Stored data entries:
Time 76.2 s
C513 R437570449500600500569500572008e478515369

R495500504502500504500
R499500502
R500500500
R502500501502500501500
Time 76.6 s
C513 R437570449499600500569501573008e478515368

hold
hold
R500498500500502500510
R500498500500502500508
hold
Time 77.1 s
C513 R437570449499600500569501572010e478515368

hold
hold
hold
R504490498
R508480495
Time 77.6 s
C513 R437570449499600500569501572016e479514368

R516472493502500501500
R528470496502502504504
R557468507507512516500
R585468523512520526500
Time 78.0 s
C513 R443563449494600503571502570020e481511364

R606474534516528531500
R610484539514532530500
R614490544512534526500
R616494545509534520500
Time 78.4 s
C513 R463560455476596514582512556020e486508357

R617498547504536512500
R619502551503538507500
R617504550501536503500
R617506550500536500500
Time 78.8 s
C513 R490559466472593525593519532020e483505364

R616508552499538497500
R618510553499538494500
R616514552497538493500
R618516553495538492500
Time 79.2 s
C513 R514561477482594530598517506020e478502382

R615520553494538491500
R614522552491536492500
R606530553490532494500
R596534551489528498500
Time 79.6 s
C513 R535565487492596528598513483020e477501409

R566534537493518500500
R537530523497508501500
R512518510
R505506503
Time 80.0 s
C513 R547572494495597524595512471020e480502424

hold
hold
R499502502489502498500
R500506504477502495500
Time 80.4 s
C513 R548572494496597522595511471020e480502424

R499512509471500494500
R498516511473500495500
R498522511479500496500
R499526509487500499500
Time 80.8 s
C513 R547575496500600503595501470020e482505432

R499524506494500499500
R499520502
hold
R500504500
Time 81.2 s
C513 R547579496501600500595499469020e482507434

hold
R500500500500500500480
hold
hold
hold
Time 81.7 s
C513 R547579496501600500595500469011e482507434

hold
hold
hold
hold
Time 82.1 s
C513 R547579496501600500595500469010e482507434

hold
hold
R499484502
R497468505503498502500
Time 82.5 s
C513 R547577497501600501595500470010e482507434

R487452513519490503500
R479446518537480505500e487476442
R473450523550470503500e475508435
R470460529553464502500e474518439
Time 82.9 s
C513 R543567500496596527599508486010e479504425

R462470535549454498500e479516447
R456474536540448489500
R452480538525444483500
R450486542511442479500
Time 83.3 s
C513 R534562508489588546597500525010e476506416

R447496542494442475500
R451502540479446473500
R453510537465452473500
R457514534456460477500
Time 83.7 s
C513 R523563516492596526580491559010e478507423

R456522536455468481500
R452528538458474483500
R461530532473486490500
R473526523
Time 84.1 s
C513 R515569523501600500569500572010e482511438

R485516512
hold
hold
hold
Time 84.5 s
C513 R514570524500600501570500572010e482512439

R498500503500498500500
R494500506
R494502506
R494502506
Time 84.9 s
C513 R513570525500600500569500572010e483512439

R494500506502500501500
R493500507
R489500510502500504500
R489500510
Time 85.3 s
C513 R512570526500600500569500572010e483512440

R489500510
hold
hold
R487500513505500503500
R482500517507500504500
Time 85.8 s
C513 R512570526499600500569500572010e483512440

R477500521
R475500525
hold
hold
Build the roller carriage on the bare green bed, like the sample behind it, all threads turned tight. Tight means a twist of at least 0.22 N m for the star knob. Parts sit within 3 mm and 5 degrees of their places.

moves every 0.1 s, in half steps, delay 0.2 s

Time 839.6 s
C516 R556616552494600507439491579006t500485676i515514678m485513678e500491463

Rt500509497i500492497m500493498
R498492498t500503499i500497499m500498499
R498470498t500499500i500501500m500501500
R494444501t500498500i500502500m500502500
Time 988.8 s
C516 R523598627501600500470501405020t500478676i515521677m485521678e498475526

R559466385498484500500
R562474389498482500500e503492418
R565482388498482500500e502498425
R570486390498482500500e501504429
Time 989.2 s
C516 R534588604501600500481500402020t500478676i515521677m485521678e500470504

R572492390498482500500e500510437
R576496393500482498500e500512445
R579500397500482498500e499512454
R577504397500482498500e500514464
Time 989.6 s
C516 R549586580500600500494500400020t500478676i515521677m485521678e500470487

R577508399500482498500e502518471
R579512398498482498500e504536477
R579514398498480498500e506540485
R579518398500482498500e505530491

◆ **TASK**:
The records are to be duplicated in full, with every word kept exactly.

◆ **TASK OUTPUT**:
Time 76.2 s
C513 R437570449500600500569500572008e478515369

R495500504502500504500
R499500502
R500500500
R502500501502500501500
Time 76.6 s
C513 R437570449499600500569501573008e478515368

hold
hold
R500498500500502500510
R500498500500502500508
hold
Time 77.1 s
C513 R437570449499600500569501572010e478515368

hold
hold
hold
R504490498
R508480495
Time 77.6 s
C513 R437570449499600500569501572016e479514368

R516472493502500501500
R528470496502502504504
R557468507507512516500
R585468523512520526500
Time 78.0 s
C513 R443563449494600503571502570020e481511364

R606474534516528531500
R610484539514532530500
R614490544512534526500
R616494545509534520500
Time 78.4 s
C513 R463560455476596514582512556020e486508357

R617498547504536512500
R619502551503538507500
R617504550501536503500
R617506550500536500500
Time 78.8 s
C513 R490559466472593525593519532020e483505364

R616508552499538497500
R618510553499538494500
R616514552497538493500
R618516553495538492500
Time 79.2 s
C513 R514561477482594530598517506020e478502382

R615520553494538491500
R614522552491536492500
R606530553490532494500
R596534551489528498500
Time 79.6 s
C513 R535565487492596528598513483020e477501409

R566534537493518500500
R537530523497508501500
R512518510
R505506503
Time 80.0 s
C513 R547572494495597524595512471020e480502424

hold
hold
R499502502489502498500
R500506504477502495500
Time 80.4 s
C513 R548572494496597522595511471020e480502424

R499512509471500494500
R498516511473500495500
R498522511479500496500
R499526509487500499500
Time 80.8 s
C513 R547575496500600503595501470020e482505432

R499524506494500499500
R499520502
hold
R500504500
Time 81.2 s
C513 R547579496501600500595499469020e482507434

hold
R500500500500500500480
hold
hold
hold
Time 81.7 s
C513 R547579496501600500595500469011e482507434

hold
hold
hold
hold
Time 82.1 s
C513 R547579496501600500595500469010e482507434

hold
hold
R499484502
R497468505503498502500
Time 82.5 s
C513 R547577497501600501595500470010e482507434

R487452513519490503500
R479446518537480505500e487476442
R473450523550470503500e475508435
R470460529553464502500e474518439
Time 82.9 s
C513 R543567500496596527599508486010e479504425

R462470535549454498500e479516447
R456474536540448489500
R452480538525444483500
R450486542511442479500
Time 83.3 s
C513 R534562508489588546597500525010e476506416

R447496542494442475500
R451502540479446473500
R453510537465452473500
R457514534456460477500
Time 83.7 s
C513 R523563516492596526580491559010e478507423

R456522536455468481500
R452528538458474483500
R461530532473486490500
R473526523
Time 84.1 s
C513 R515569523501600500569500572010e482511438

R485516512
hold
hold
hold
Time 84.5 s
C513 R514570524500600501570500572010e482512439

R498500503500498500500
R494500506
R494502506
R494502506
Time 84.9 s
C513 R513570525500600500569500572010e483512439

R494500506502500501500
R493500507
R489500510502500504500
R489500510
Time 85.3 s
C513 R512570526500600500569500572010e483512440

R489500510
hold
hold
R487500513505500503500
R482500517507500504500
Time 85.8 s
C513 R512570526499600500569500572010e483512440

R477500521
R475500525
hold
hold
Build the roller carriage on the bare green bed, like the sample behind it, all threads turned tight. Tight means a twist of at least 0.22 N m for the star knob. Parts sit within 3 mm and 5 degrees of their places.

moves every 0.1 s, in half steps, delay 0.2 s

Time 839.6 s
C516 R556616552494600507439491579006t500485676i515514678m485513678e500491463

Rt500509497i500492497m500493498
R498492498t500503499i500497499m500498499
R498470498t500499500i500501500m500501500
R494444501t500498500i500502500m500502500
Time 988.8 s
C516 R523598627501600500470501405020t500478676i515521677m485521678e498475526

R559466385498484500500
R562474389498482500500e503492418
R565482388498482500500e502498425
R570486390498482500500e501504429
Time 989.2 s
C516 R534588604501600500481500402020t500478676i515521677m485521678e500470504

R572492390498482500500e500510437
R576496393500482498500e500512445
R579500397500482498500e499512454
R577504397500482498500e500514464
Time 989.6 s
C516 R549586580500600500494500400020t500478676i515521677m485521678e500470487

R577508399500482498500e502518471
R579512398498482498500e504536477
R579514398498480498500e506540485
R579518398500482498500e505530491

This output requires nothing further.